Thursday, May 17, 2012

B+ or Incomplete?

After reading the Mediapart reportage on the Ayrault government, Arun Kapil raised his grade from B+/B to unambiguous B+ (see links in two previous posts). I had the opposite reaction. What does it matter if the government includes a dynamic nanotechnologist or an outspoken proponent of gay rights if it fails to articulate a clear position on the major issue of the day, which is the "euro crisis"? I put the words "euro crisis" in scare quotes to indicate that this is shorthand for a whole host of other issues: How to revamp EU institutions, how to redress internal European imbalances, how to enhance the competitiveness of French firms to that end, how to redistribute the gains from global trade more fairly, etc. etc.

What I see in the Ayrault government is exactly what I saw in 11 years of Hollande leadership of the Socialist Party: a meticulous distribution of rewards among competing currents with no attempt to make a judgment about the ultimate purpose of the power that is so carefully subdivided. So, Fabius, as Arun puts it, still has a substantial "coterie" of support within the party; better to keep him on board. Montebourg got 17% of the primary vote, so invent a ministry for him. Lots of Socialists voted No in 2005, so put Cazeneuve in charge of European affairs, and don't worry about the symbolism of the Fabius-Cazeneuve tandem because Ayrault speaks German and is the boss man anyway. And if the No faction was a reaction against the overemphasis on liberalism in the "social liberal" current of the party, balance that off by putting Economy and Finance in the hands of Moscovici, who is un tantinet more liberal than the president himself.

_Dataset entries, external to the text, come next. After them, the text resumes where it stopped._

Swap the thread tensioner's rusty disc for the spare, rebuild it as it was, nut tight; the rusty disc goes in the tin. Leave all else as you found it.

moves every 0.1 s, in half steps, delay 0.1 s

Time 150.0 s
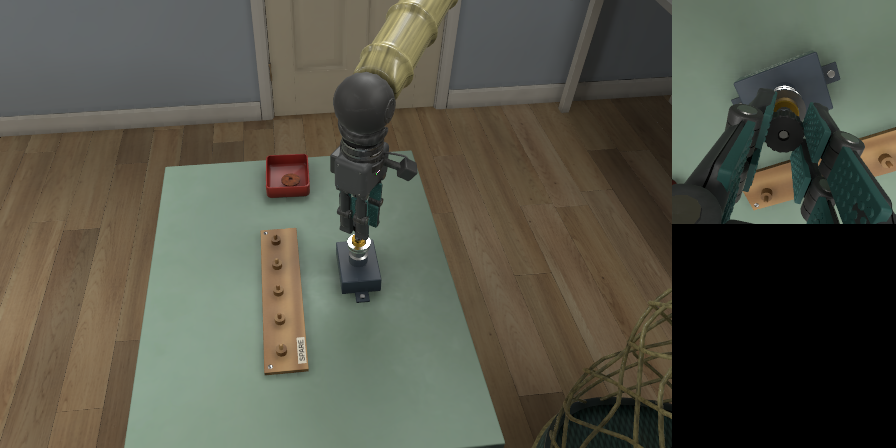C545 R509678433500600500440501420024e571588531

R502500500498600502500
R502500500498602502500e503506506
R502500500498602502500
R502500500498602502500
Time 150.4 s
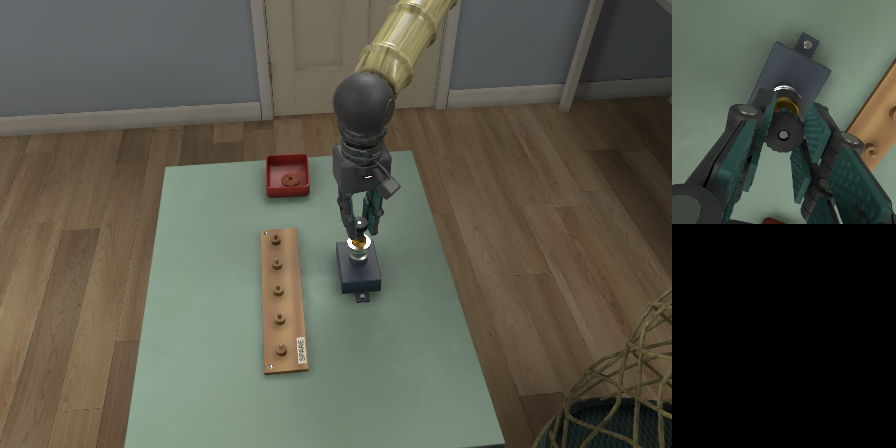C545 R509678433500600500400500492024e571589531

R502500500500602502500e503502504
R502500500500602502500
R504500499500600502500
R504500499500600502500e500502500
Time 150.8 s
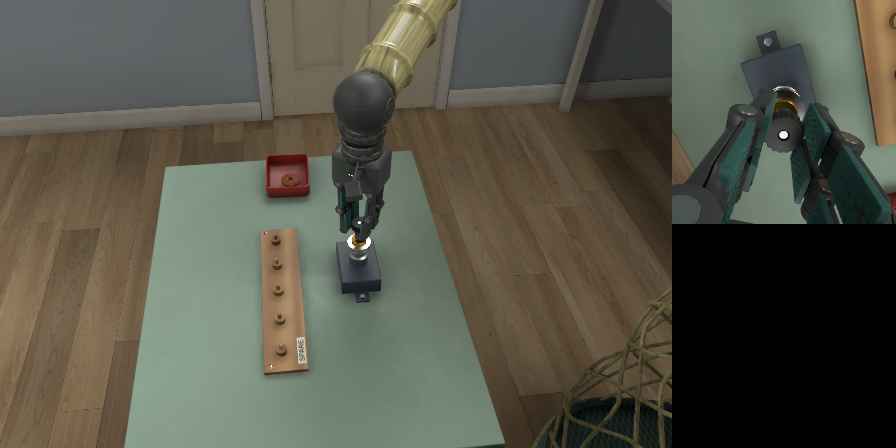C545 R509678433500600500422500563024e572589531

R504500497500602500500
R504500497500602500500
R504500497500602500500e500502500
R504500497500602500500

This idea of politics as fine-tuning, careful calibration, and sage counterbalancing is, I submit, what kept the Socialist Party out of power at the national level from 1995 to 2012. It is what the old Hollande stood for, which I hoped the new Hollande had left behind. The presidency is the summit from which one hands down the tablets, but instead of writing a new Bible, Hollande seems intent on weaving the old traditions together into a syncretic compromise. This is not the time. He must choose.